This is it. No more bullshit. Time to stop talking about it and write again.

Freelancing the odd music article is cool and all, but there’s more to this alchemical pursuit than what an editor decides deserves readers’ attention. I’ve got stories to tell, perspectives to give, and shit to talk.

More importantly, there are stories that need telling, other perspectives that need airing or refuting, and shit that needs talking. My message, and your media, have been without a home for far too long.

From The Void. The long-lost Lovecraft tale? A pretentious freshman creative writing project? The unofficial name for the final verse of Van der Graaf Generator’s “Pioneers Over C”? A bit of all three?

No idea. I’m making this up as I go along. I’ve always dreamed of starting a magazine called The Void. The idea was simple: There are many perceived voids in the world, and by staring too long into any one, you’ll realize it’s staring back at you. If there’s something to stare back, then is it really a void?

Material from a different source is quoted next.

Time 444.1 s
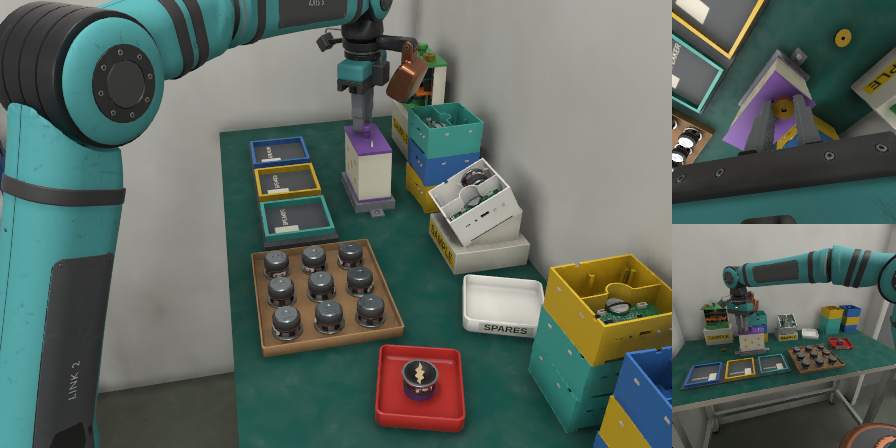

OK, maybe not so simple, but very necessary. There are bands you’ve never heard – and bands I’ve never heard – and our lives would be richer if we had. One of the greatest bands in the world, French prog pioneers Magma, recently played Portland after 50 years in existence. And all it got was one tiny write-up in The Mercury. That’s obscene.

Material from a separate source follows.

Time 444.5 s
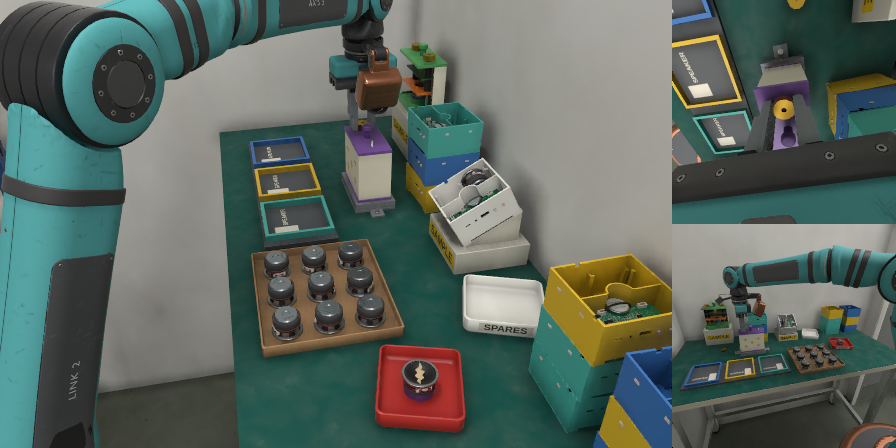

There are films we’ve never watched, TV series we’ve never felt that we lived, books that have never changed our whole goddamn perspective on the universe. It’s not because we haven’t experienced them. It’s because we didn’t even know they existed or didn’t take the time to bust out of our construct bubbles and make it fucking happen.

After all, why try? Your streaming radio outlet of choice spoon-feeds your sonic wallpaper, and Netflix tells you what movies you’ll like. If you only watch mainstream news outlets, you probably think the only recent stories involve a mole on Kim Kardashian’s cleavage that looks like Kanye West. The real news is coming from unexpected, unpopular or unapproachable places. For every episode of “Last Week Tonight,” “Frontline” or “Vice” you watch, there are hundreds of stories impacting our world to which you’ll never be exposed.

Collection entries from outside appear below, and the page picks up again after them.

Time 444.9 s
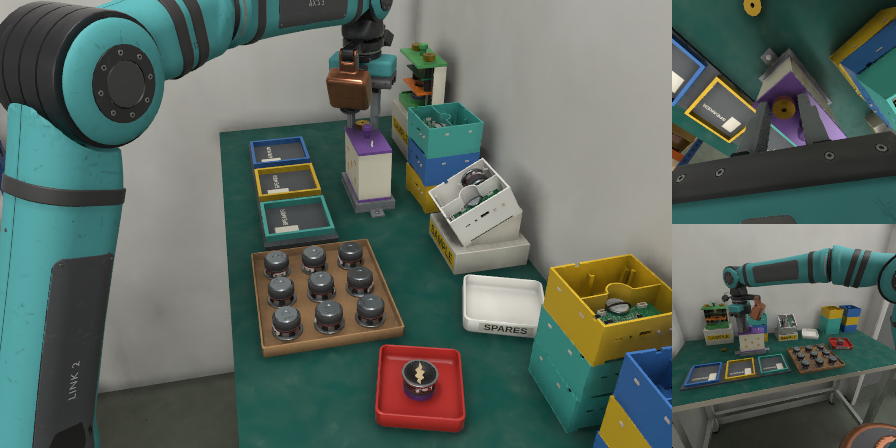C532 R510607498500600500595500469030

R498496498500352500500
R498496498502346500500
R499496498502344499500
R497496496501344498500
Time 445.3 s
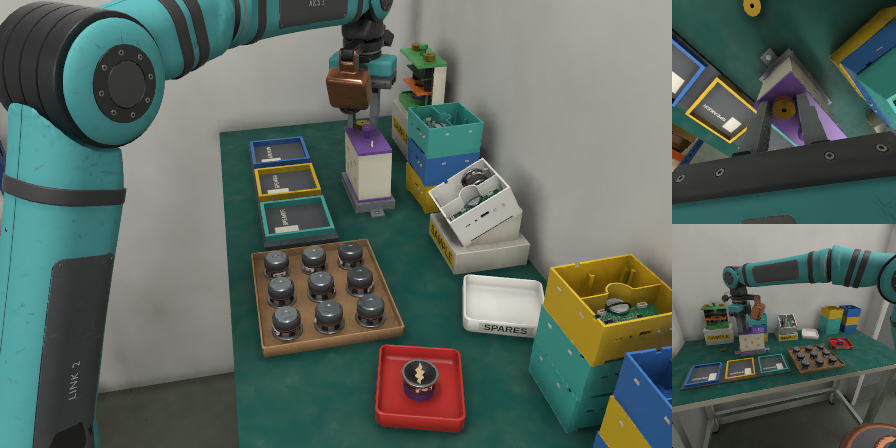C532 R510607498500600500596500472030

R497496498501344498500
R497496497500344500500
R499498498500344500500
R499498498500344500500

That’s not to say that From The Void will solve the problems of pop journalism for you. What I hope to do fire a laser beam of pure, geeky, awkward love at the bands, books, films, and TV that have changed my life. Occasionally I might lob a frag grenade at the shit shows that continue to distract us from these islands of beauty in a sea of mediocrity. From The Void is about redirecting your eye to perceive shadows in the dark, about training your ears to perceive individual sounds among the din.

The Void is where I feel like I live, but I swear to you there is life here. I will bring it to you.